Пробы с ЛГ-рилизинг-гормоном и эстрадиолом позволили установить у данной группы больных интактность гипоталамо-ги-пофизарно-яичниковой системы.

В основе климактерия и синдрома истощения яичников лежат разные механизмы. В климактерическом периоде изменяется чувствительность гипоталамо-гипофизарно-яичниковой системы к стероидным гормонам (MANESH). В яичниках к наступлению менопаузы наряду с уменьшением количества фолликулов меняется и их чувствительность к эндогенным гонадотропинам. Если в возрасте 18-24 лет в яичнике имеется в среднем 155000 фолликулов, то к 40-44 годам их остается в среднем 8300 (BLOCK). Истощение фолликулярного аппарата происходит благодаря двум естественным процессам - атрезии и овуляции. Наиболее разрушительной является атрезия (ВАСНЕК). Оставшиеся к моменту наступления постменопаузы примордиальные фолликулы становятся атретическими в течение первых 4-5 лет этой фазы (Давыдовский И. В., MANESH).

Постменопауза начинается с менопаузы и заканчивается в 65-69 лет. Эта фаза предшествует наступлению старости.

Длительность постменопаузы составляет 6-8 лет (Lauritzen, KEEP и Сметник В. П., 2001).
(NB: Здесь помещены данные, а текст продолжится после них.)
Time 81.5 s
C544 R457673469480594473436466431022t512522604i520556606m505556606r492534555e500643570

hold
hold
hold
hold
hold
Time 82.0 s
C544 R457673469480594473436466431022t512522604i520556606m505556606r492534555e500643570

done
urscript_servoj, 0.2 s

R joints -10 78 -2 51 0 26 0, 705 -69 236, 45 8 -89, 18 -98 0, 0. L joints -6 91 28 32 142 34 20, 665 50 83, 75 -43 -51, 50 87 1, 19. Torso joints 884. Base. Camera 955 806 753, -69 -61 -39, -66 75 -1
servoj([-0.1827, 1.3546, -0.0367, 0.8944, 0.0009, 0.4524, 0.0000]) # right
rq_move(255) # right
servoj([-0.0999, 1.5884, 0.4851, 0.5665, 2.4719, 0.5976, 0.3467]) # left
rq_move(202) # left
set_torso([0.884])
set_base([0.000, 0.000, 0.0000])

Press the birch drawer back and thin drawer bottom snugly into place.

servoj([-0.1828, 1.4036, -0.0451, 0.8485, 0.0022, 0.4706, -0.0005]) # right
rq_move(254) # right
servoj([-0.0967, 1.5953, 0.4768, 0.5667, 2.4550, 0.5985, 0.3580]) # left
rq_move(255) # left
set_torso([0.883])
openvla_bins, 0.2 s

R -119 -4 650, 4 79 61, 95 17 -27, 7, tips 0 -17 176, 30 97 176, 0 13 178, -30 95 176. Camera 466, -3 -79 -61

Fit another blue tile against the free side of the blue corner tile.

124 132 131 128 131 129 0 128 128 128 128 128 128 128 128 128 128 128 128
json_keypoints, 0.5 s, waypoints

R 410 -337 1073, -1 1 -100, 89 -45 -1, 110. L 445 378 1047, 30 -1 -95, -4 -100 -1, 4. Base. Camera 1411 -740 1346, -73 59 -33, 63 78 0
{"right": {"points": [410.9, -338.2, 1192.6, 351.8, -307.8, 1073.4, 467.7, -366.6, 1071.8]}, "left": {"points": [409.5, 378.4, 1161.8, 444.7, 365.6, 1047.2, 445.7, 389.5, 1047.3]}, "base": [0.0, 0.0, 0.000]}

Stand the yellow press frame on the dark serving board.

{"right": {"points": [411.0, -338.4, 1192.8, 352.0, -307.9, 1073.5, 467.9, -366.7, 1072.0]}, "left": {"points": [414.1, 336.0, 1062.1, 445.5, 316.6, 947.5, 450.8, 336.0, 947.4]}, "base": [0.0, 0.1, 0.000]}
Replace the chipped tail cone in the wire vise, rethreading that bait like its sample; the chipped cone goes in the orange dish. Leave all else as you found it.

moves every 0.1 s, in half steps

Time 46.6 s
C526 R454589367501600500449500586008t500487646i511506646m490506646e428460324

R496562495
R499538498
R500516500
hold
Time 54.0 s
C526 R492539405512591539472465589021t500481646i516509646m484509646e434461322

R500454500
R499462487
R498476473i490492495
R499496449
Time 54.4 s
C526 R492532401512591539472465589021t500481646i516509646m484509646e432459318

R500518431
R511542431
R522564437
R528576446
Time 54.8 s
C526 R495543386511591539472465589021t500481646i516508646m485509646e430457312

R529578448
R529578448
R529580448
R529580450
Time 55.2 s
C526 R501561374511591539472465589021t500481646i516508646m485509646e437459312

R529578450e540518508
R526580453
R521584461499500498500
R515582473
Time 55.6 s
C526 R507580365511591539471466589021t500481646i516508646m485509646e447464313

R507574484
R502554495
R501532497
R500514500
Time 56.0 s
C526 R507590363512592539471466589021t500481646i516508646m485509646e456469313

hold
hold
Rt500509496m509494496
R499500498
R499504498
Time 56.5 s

В первые два-три года постменопаузы в яичниках обнаруживаются лишь единичные фолликулы, но в последующем они полностью исчезают.

Постменопауза характеризуется следующими гормональными критериями:

  • низкий уровень эстрадиола (менее 80 ммоль/л)
  • высокое содержание ФСГ, индекс ЛГ/ФСГ менее 1
  • индекс эстрадиол/эстрон менее 1, возможно, относительная гиперандрогения
  • низкая концентрация глобулинов, связывающих половые стероиды
  • низкий уровень ингибина, особенно ингибина Б.

Итак, в течение 30-35 лет репродуктивного периода организм женщины функционирует в условиях циклического воздействия различных концентраций женских половых гормонов, которые оказывают влияние на органы и ткани, участвуют в обменных процессах.

При возрастном «выключении» функции яичников у 60-80% женщин в пери- или постменопаузальном периоде могут появляться различные климактерические расстройства.

В Республике Беларусь в медицинской литературе вопросам климактерия уделяется пока недостаточное внимание. Вместе с тем интерес к данной проблеме имеет четыре аспекта: сугубо медицинский, социальный, экономический и, наконец, личностный. Очевидно стремление современного человека не просто к продлению жизни, а к максимально длительному поддержанию трудоспособности, творческой деятельности, а также физической, интеллектуальной и сексуальной активности.

Реализация прогноза в отношении существенного увеличения продолжительности жизни женщин во многом зависит от медицинской науки, в первую очередь, от успехов эндокринологии, гинекологии, онкологии, кардиологии.

Перед современной медициной стоят задачи по изучению причин преждевременного старения женщин, возможностей увеличения продолжительности жизни, а также разработке и внедрению эффективных методов профилактики и коррекции возрастных изменений у женщин, включая климактерические расстройства.

(Герасимович Е. М., Касько Л. П. БелМАПО.